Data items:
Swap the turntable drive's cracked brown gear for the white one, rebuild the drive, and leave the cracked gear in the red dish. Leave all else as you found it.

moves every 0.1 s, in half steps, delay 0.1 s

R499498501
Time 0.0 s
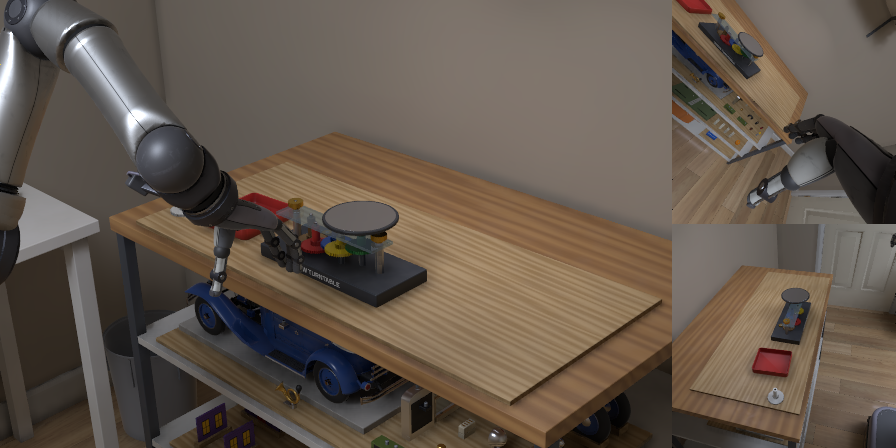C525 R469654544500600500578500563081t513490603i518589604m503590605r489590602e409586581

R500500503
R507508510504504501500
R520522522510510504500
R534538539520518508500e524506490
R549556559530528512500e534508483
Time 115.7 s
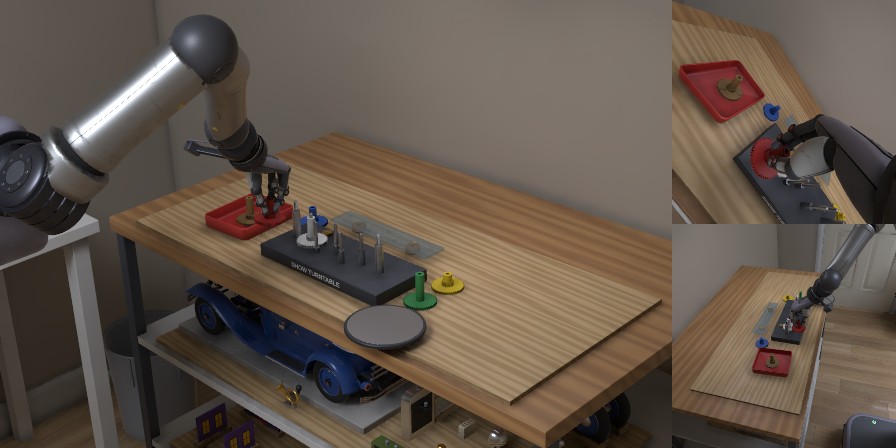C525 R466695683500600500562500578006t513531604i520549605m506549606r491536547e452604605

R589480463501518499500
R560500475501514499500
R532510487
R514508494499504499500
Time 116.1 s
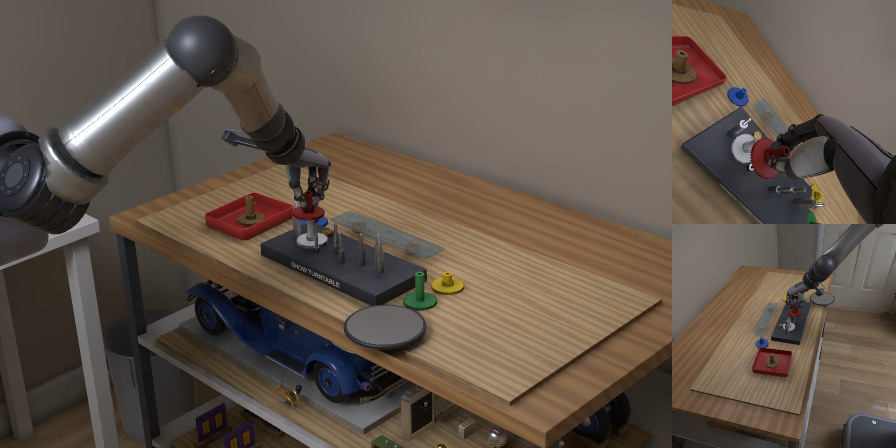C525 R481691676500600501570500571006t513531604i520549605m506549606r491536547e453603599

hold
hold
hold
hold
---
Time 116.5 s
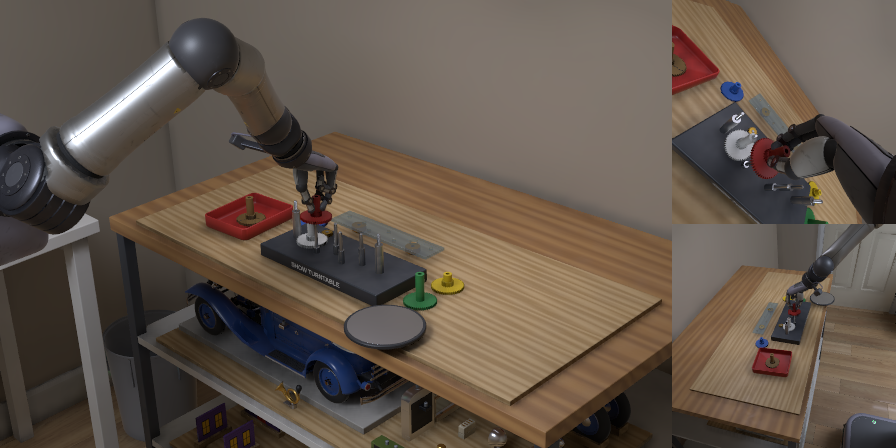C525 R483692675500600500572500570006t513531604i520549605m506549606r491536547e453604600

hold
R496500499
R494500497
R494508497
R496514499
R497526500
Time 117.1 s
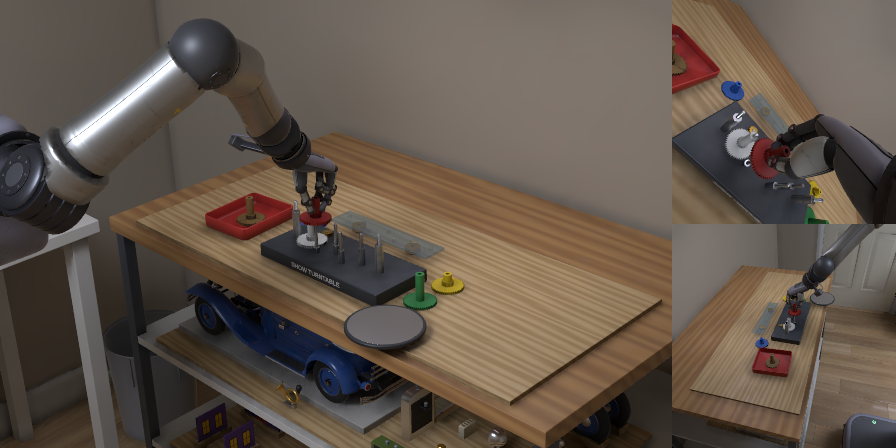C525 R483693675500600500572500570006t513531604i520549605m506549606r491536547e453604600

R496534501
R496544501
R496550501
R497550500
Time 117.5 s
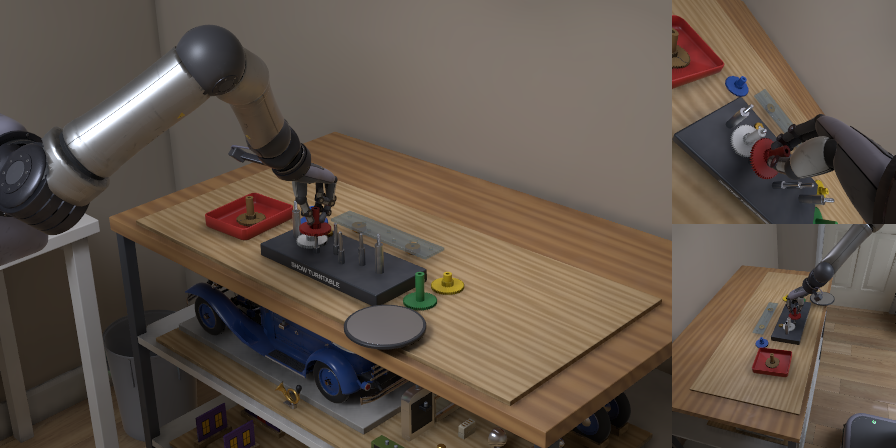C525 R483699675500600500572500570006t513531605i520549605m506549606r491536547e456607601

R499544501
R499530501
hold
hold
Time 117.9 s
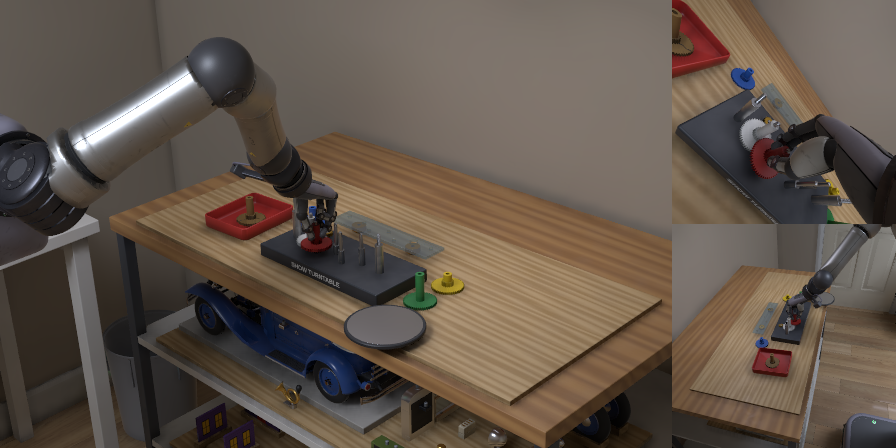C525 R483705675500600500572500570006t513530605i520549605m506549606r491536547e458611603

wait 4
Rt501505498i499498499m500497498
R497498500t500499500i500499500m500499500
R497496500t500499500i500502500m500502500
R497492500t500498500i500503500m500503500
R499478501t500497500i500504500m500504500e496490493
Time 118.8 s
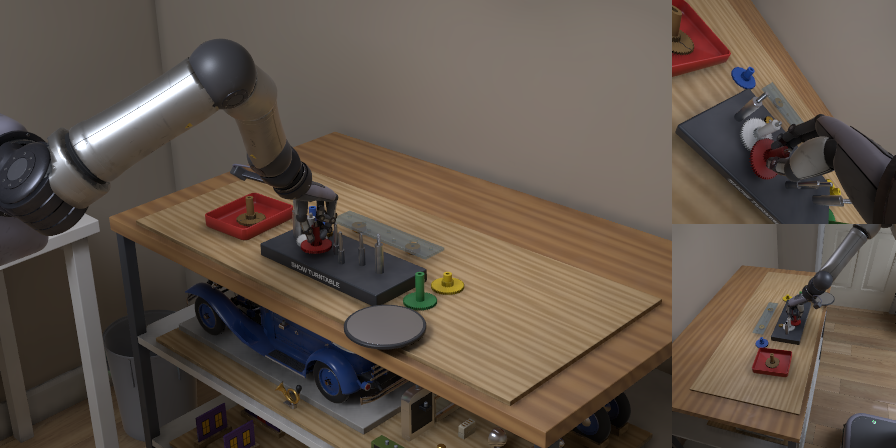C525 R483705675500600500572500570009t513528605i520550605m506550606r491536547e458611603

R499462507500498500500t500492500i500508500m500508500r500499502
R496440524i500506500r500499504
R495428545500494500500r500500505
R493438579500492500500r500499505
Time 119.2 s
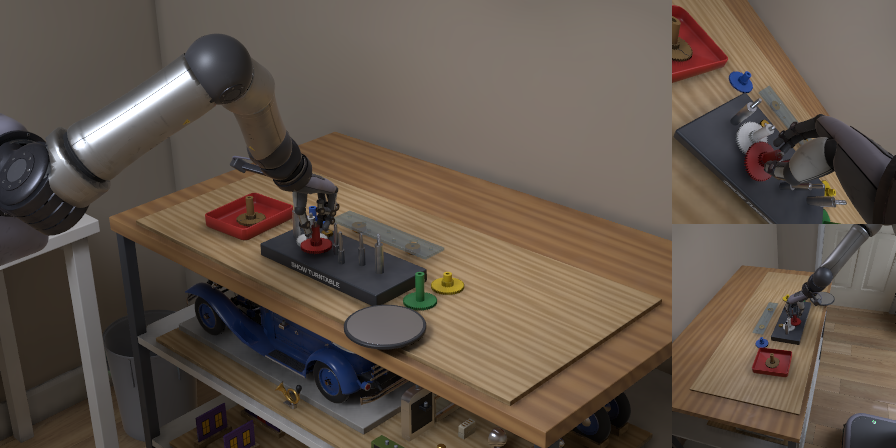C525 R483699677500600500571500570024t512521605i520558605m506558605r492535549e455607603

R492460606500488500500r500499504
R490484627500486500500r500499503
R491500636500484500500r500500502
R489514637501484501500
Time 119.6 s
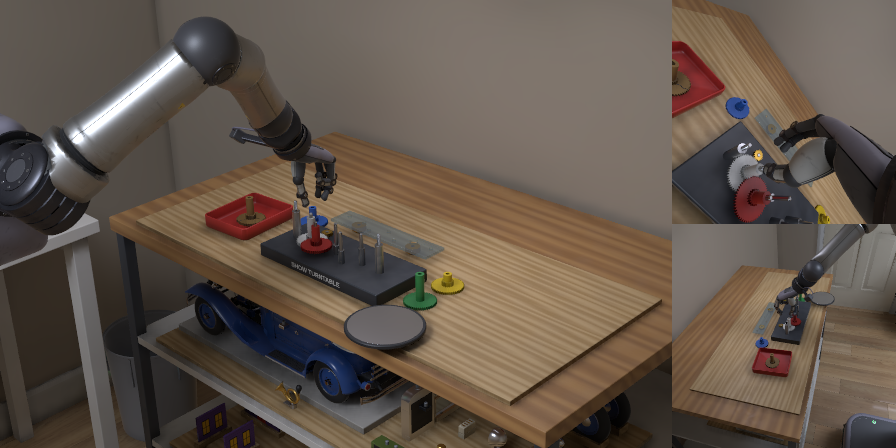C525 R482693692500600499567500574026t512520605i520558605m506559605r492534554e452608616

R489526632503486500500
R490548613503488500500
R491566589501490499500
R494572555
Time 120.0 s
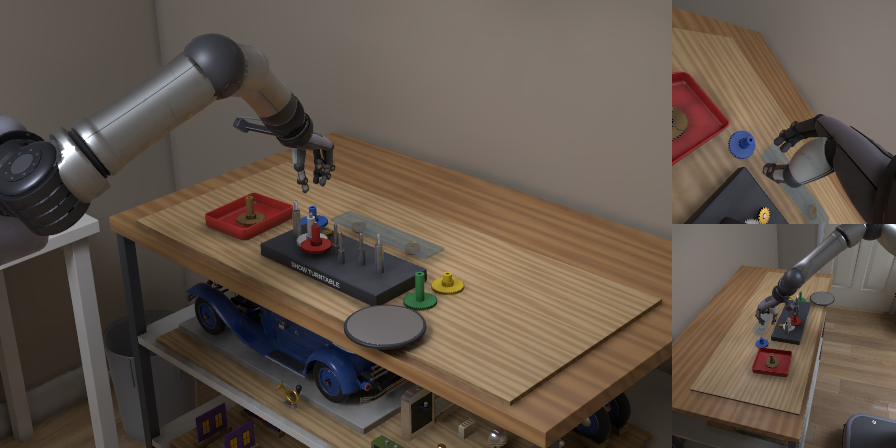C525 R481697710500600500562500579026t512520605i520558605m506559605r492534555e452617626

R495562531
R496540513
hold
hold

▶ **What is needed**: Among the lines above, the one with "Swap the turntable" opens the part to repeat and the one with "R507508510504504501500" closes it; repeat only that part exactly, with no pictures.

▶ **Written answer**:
Swap the turntable drive's cracked brown gear for the white one, rebuild the drive, and leave the cracked gear in the red dish. Leave all else as you found it.

moves every 0.1 s, in half steps, delay 0.1 s

R499498501
Time 0.0 s
C525 R469654544500600500578500563081t513490603i518589604m503590605r489590602e409586581

R500500503
R507508510504504501500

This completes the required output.